New Haven, CT (PRWEB) November 16, 2013
Connecticut Hospice Arts Program’s extraordinary staff and volunteers have been named as one of five “In the Wings” awardees to be applauded at The Arts Council of Greater New Haven’s annual Arts Awards Luncheon, Fri. Dec. 6 at the New Haven Lawn Club.
Nominated by members of the public, The Connecticut Hospice’s Arts Program was selected by The Arts Council for “the tireless work of staff and volunteers helping patients and families through physically and emotionally painful times, providing means of expression that celebrate life, create new memories, and bring beauty to those at the end of life’s journey.”
“The award is called ‘In the Wings’ - an appropriate theme, because we literally work in the hospital’s Sun and Star wings,” said Katherine Blossom, The Connecticut Hospice’s Arts Director. “It recognizes people who are not necessarily in the spotlight themselves but who bring the arts to individuals or to the community at large.”
While it may not always have been in the spotlight, the Connecticut Hospice’s unique Arts Program has always been in the forefront of arts in healthcare.
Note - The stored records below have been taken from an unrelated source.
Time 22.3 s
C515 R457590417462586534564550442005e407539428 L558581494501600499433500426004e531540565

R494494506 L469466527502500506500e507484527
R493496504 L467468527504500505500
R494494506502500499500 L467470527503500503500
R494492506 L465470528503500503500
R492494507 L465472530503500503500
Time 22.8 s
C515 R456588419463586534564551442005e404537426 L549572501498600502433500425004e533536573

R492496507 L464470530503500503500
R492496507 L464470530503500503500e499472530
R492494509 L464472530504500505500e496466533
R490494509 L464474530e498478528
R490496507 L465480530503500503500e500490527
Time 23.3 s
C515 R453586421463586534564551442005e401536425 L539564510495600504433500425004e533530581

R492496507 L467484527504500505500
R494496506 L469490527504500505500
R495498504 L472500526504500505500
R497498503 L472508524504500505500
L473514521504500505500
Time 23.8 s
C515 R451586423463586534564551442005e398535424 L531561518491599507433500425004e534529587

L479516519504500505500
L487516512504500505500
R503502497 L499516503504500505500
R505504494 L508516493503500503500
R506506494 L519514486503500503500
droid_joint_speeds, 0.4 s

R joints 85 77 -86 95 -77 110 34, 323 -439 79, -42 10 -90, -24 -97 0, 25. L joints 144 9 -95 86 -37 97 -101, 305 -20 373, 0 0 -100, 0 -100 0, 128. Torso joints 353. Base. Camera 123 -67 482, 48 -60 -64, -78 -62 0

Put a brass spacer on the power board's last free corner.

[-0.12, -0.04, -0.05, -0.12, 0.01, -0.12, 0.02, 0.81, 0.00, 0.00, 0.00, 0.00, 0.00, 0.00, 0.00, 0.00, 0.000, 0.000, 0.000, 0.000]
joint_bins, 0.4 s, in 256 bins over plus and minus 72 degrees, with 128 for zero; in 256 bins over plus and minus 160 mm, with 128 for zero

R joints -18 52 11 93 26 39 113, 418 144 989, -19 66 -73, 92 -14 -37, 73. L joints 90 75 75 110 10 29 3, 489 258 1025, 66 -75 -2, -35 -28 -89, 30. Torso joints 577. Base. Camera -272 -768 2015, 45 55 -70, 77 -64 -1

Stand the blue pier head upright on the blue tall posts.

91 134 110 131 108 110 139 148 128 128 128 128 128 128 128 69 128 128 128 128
In 1979 it was America’s first Hospice Arts Program, with an grant from the National Endowment for the Arts. Since then, the program has evolved and grown to include a robust staff, supported by volunteers and Master’s degree interns from several universities in Connecticut, New York, Massachusetts and Florida. The program has long served as a model for those of other organizations across the country, and its work has been presented at educational conferences nationally and internationally.
An integral part of Hospice’s Interdisciplinary Team, the Arts Program serves patients and families at Connecticut Hospice’s Branford-based Advanced Palliative Care Hospital 365 days a year and also provides home care arts programming throughout the state. The program is staffed by a variety of artists, musicians, therapists, teachers, students and volunteers offering daily opportunities for expression, creativity and relief from stress, pain. All arts programs and events are offered without cost to patients or family participants. As an unfunded mandate that has always been required by the institution, the Arts Program continually seeks philanthropic funds to support its work.
Art exhibit – We received a letter from a patient and family of how exhibiting the patient’s works was a first for them and totally exhilarating. Patrons that reviewed the work were equally inspired.
“Through the arts we foster an environment of living,” said Blossom. “The arts empower patients and family members by giving them control and means of expression; they also allow people to say difficult things in a metaphorical or symbolic framework.
Our ongoing research teaches us that this work, when integrated with other clinical components, helps to alleviate pain and other associated symptoms for both patients and families, said Mrs. Marc Alphons Hurzeler, R.N., M.P.H. , H.A., President and CEO.
Community volunteers are actively recruited and always welcome, Blossom added. “Volunteers undergo thorough training and orientation, and the feedback we get from them is that working in our program has been richly rewarding, and in some cases has changed their lives.”